Vous pouvez constater que, sur la base des projets connus à ce jour, la couverture potentielle en très haut débit est déjà très importante, d'autant que, pour le mobile, il faut rajouter à la zone de déploiement prioritaire (gris foncé) les déploiements que les opérateurs réaliseront d'eux-mêmes pour couvrir les zones semi-denses (figurées en gris clair) qui feront l'objet, en outre, s'agissant du très haut débit fixe, soit de réseaux d'initiative publique, soit de la seconde vague de projets des opérateurs privés qui seront donc engagés après 2015.

La montée vers le très haut débit est donc bien engagée. Il reste cependant beaucoup à faire et il n'y a donc pas lieu de relâcher notre vigilance. Le moment n'est pas venu d'opposer projets publics et projets privés mais de conjuguer les efforts de tous.

Je souhaiterais conclure en vous soumettant quelques pistes de questions à approfondir pendant les débats de ce matin.

1 - Les élus attendent légitimement de la visibilité sur le calendrier des déploiements que les opérateurs ont annoncés. Il faut trouver des solutions concertées et réciproques pour y parvenir. J'ai formulé une suggestion : celle de conventions. Quelle portée leur donner ?

2 - Faut-il rendre la réalisation des SDTAN obligatoire ? L'ARCEP y est favorable car ils constituent un outil de planification essentiel pour définir une stratégie d'aménagement numérique cohérente.

3 - Le déploiement du FttH comme des réseaux 4G est déterminant pour les territoires, mais lorsque qu'aucun réseau de collecte performant n'est disponible, les débits risquent de ne pas être au rendez-vous.
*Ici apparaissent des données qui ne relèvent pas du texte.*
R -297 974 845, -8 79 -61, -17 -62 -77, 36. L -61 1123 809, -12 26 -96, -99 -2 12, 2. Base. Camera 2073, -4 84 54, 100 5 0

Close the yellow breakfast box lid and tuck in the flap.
Il est donc essentiel de trouver une solution rapide pour équiper les territoires en réseaux de collecte. L'ARCEP a commencé à travailler sur ce sujet et nous serons attentifs aux discussions sur la question avant de rendre publiques des propositions.

4 - L'harmonisation des référentiels techniques, et notamment des systèmes d'information, permettra d'industrialiser les déploiements et la commercialisation de la fibre. Comment la faciliter et l'accélérer ?

5 - L'ARCEP, comme je l'ai déjà dit à plusieurs reprises, est favorable à l'alimentation pérenne du fonds d'aménagement numérique des territoires qui est prévu par la loi de décembre 2009 sur la lutte contre la fracture numérique. Quelles devraient être ses priorités ?
Ces questions correspondent à certains des sujets traités dans la proposition de loi déposée la semaine dernière par les sénateurs Hervé Maurey et Philippe Leroy.

Je souhaite que nos échanges, tout au long de cette matinée, soient francs et constructifs.